Obama reaches out to Republicans over deficit
Republican House speaker John Boehner was not at the dinner hosted by US president Barack Obama, who had instead invited rank-and-file opposition congressmen.
In a break from last week’s hostile exchanges with Republicans, US president Barack Obama has started reaching out to opposition leaders in Congress in an attempt to agree a long-term deal to reduce the federal deficit.
The president hosted 12 Republican senators at a two-hour dinner at the Jefferson Hotel in Washington DC in a change from the bitter bipartisanship over government spending cuts of $85 billion (€65 billion).
Republicans including US senator John McCain attended the dinner shortly after the House of Representatives approved a six-month spending extension to fund the government until the end of the fiscal year on September 30th, averting another fiscal crisis.
Mr McCain was photographed emerging from the dinner giving a thumbs-up sign and saying it went “just fine”.
The White House said Mr Obama paid the dinner bill personally.
Mr Obama yesterday held discussions with congressmen Paul Ryan, Mitt Romney’s running mate last year, and Chris Van Hollen – the most senior Republican and Democrat respectively on the House budget committee. He will meet party members from across the aisle on Capitol Hill next week.
“I hope this is the beginning of a serious discussion of the challenges we face,” said Mr Ryan before the meeting.
Change of approach
Mr Obama is reaching out to the GOP (Grand Old Party) less than a week after the White House and Republicans blamed each other for across-the-board spending cuts known as “the sequester” that came into effect on March 1st.
Mr Obama wants specific budget cuts, as opposed to indiscriminate reductions, and increased taxes by closing loopholes for wealthy companies and individuals, a measure opposed by Republicans.

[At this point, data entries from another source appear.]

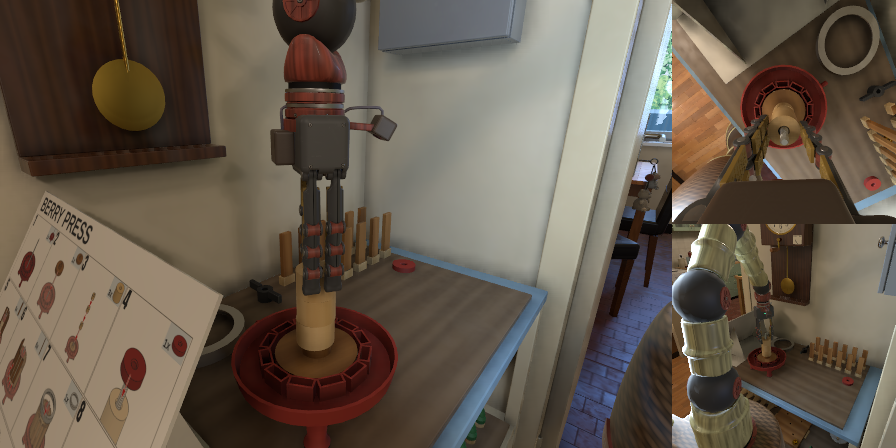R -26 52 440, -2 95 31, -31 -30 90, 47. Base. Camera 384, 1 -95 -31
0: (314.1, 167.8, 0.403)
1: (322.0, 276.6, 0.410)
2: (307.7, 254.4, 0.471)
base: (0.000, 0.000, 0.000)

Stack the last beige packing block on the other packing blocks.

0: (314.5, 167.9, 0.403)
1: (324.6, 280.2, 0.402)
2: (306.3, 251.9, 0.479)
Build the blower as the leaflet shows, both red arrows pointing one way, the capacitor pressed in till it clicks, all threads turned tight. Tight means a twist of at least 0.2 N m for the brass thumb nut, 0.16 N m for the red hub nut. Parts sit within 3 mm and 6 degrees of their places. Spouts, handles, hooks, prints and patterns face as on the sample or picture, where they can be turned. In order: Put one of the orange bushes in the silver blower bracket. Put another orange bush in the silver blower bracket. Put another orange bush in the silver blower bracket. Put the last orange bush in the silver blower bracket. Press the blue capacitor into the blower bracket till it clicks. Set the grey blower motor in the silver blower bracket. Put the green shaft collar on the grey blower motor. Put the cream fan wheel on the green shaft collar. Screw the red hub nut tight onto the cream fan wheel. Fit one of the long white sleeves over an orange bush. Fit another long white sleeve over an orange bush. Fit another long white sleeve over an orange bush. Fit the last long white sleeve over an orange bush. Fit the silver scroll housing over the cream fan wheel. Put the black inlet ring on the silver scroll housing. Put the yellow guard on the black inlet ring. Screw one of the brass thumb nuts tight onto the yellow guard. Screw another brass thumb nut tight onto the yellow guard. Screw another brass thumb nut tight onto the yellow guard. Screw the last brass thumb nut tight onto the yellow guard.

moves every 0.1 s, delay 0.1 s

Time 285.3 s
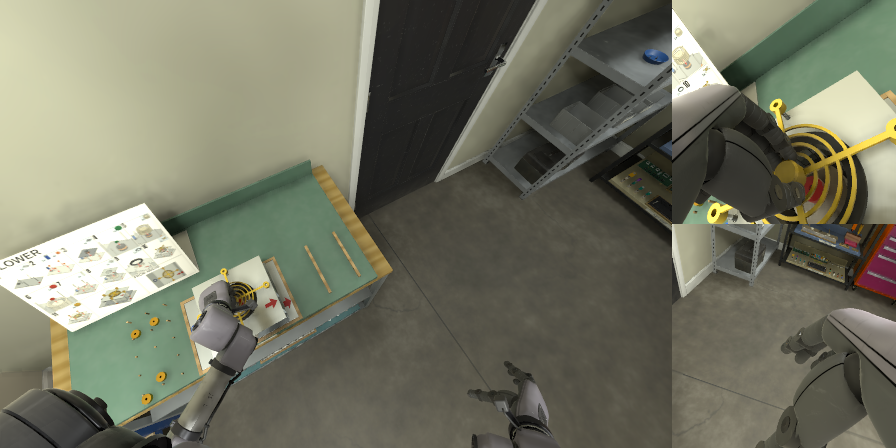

The president must win over the opposition party if he has any hope of his budget measures passing the House of Representatives, where Republicans hold a majority.
Mr Obama skipped over the most senior Republicans in Congress – the Senate’s Mitch McConnell and House speaker John Boehner, who are the most trenchant in their opposition to his proposals – by inviting rank-and-file GOP senators to what was described as a “serious” and “respectful” engagement at Wednesday’s dinner.
NBC News reported that the president had for the first time revealed to the Republicans the actual spending cuts he is seeking.
“The president greatly enjoyed the dinner and had a good exchange of ideas with the senators,” the White House said.
Republican senator Lindsey Graham was buoyed by Mr Obama’s attempts to reach out to his opponents. “This is how you solve hard problems,” he said.
Another Republican senator who attended the dinner, Pat Toomey, said he hoped it was the start of “a new approach on the part of the president”.
A deal was not going to be struck “over one dinner”, he added, “but I think it was constructive exchange”.
The temporary funding Bill passed on Wednesday to avoid a government shutdown was carried by 267 votes to 151 in the House. It allocates $982 billion to extend the “continuing resolution”, a short-term funding extension in place since the start of the year, beyond March 27th.
Most Republicans voted for the Bill, while most Democrats opposed it as they press for a long-term budget deal to tackle the country’s ballooning $16.4 trillion debt and $900 billion annual deficit.
Senators will vote on the measure, though Democrats may seek changes that will mitigate the effects of the recent spending cuts.